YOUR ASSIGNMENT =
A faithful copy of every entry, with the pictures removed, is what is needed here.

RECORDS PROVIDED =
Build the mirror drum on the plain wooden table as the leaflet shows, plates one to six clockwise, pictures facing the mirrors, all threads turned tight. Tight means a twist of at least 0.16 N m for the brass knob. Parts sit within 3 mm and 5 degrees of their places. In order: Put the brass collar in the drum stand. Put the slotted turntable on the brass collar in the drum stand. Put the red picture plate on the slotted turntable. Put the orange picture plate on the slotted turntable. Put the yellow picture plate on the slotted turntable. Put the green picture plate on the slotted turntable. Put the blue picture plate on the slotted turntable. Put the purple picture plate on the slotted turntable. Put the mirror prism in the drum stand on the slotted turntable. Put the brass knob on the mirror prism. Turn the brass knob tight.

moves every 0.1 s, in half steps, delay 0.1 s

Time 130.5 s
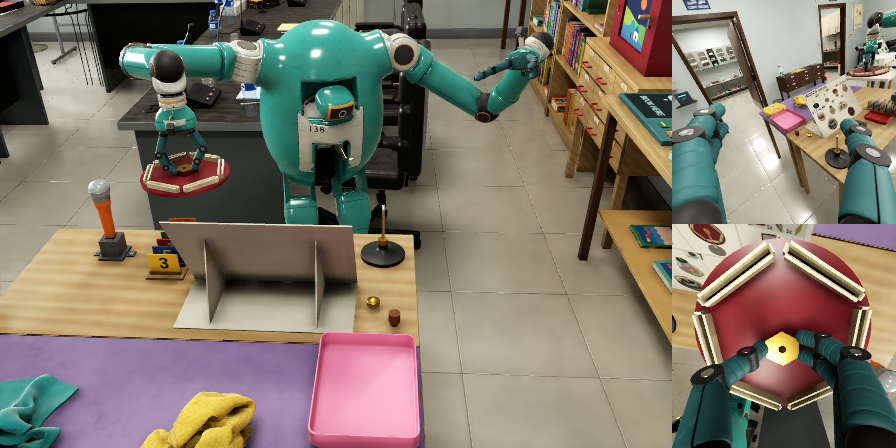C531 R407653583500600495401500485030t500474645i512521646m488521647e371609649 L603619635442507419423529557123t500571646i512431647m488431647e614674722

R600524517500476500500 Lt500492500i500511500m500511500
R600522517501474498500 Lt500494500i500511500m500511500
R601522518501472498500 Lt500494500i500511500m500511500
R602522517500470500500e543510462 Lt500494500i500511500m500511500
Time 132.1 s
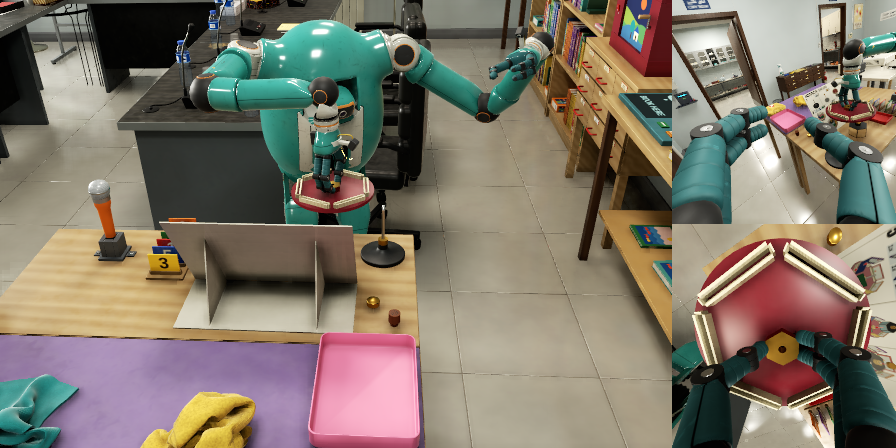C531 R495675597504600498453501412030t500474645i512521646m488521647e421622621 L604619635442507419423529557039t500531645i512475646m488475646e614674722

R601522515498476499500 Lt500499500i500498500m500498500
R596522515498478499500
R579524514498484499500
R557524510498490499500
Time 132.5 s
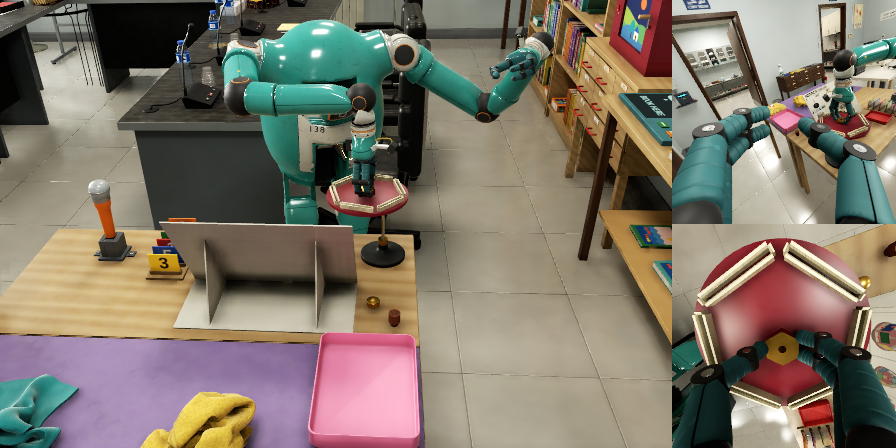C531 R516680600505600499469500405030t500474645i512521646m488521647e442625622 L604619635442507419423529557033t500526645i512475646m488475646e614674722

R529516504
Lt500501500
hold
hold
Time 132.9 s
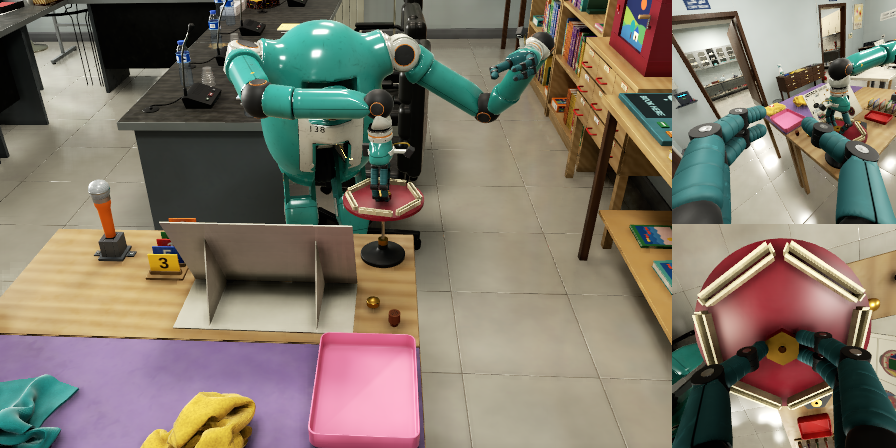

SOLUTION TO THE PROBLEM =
Build the mirror drum on the plain wooden table as the leaflet shows, plates one to six clockwise, pictures facing the mirrors, all threads turned tight. Tight means a twist of at least 0.16 N m for the brass knob. Parts sit within 3 mm and 5 degrees of their places. In order: Put the brass collar in the drum stand. Put the slotted turntable on the brass collar in the drum stand. Put the red picture plate on the slotted turntable. Put the orange picture plate on the slotted turntable. Put the yellow picture plate on the slotted turntable. Put the green picture plate on the slotted turntable. Put the blue picture plate on the slotted turntable. Put the purple picture plate on the slotted turntable. Put the mirror prism in the drum stand on the slotted turntable. Put the brass knob on the mirror prism. Turn the brass knob tight.

moves every 0.1 s, in half steps, delay 0.1 s

Time 130.5 s
C531 R407653583500600495401500485030t500474645i512521646m488521647e371609649 L603619635442507419423529557123t500571646i512431647m488431647e614674722

R600524517500476500500 Lt500492500i500511500m500511500
R600522517501474498500 Lt500494500i500511500m500511500
R601522518501472498500 Lt500494500i500511500m500511500
R602522517500470500500e543510462 Lt500494500i500511500m500511500
Time 132.1 s
C531 R495675597504600498453501412030t500474645i512521646m488521647e421622621 L604619635442507419423529557039t500531645i512475646m488475646e614674722

R601522515498476499500 Lt500499500i500498500m500498500
R596522515498478499500
R579524514498484499500
R557524510498490499500
Time 132.5 s
C531 R516680600505600499469500405030t500474645i512521646m488521647e442625622 L604619635442507419423529557033t500526645i512475646m488475646e614674722

R529516504
Lt500501500
hold
hold
Time 132.9 s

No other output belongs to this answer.